Andai in cucina. Dal lavandino saliva un odore di immondizia e sui fornelli c’era una padella piena di grasso rappreso. Aprii il frigo: non conteneva altro che una scatola di latte condensato e un panetto di burro. Lo sportello del ghiaccio non si chiudeva, ma non c’era da stupirsi. Guardai nell’armadio dietro il letto e vidi un mucchio di abiti accatastati sul fondo. Le grucce erano tutte vuote, tranne una, da cui pendeva un cappello di paglia, ridicolmente solo.
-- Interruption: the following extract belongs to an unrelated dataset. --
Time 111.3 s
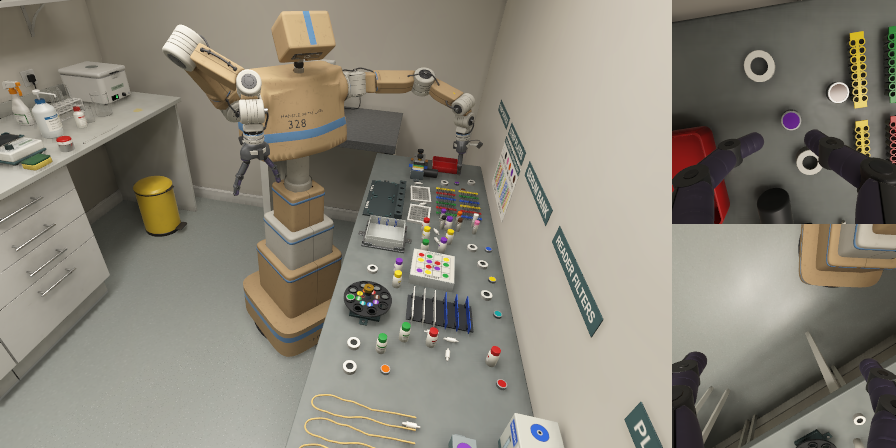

Era qui che viveva! E c’ero anch’io ora, e camminavo dove aveva camminato lei, toccavo le cose che aveva toccato lei e respiravo la stessa aria. Me l’ero immaginata così la sua casa. Avrei potuto riconoscerla anche a occhi chiusi, perché era impregnata del suo odore e recava i segni della sua esistenza febbrile, che la rendevano parte di un progetto senza speranza. Un appartamento a Temple Street, una casa a Los Angeles. Lei apparteneva alle terre ondulate, ai deserti sconfinati, agli alti picchi, avrebbe devastato qualsiasi abitazione, fatto scempio di una minuscola prigione come quella. E io l’avevo sempre saputo. Questa era la sua casa, la sua rovina, il suo sogno infranto.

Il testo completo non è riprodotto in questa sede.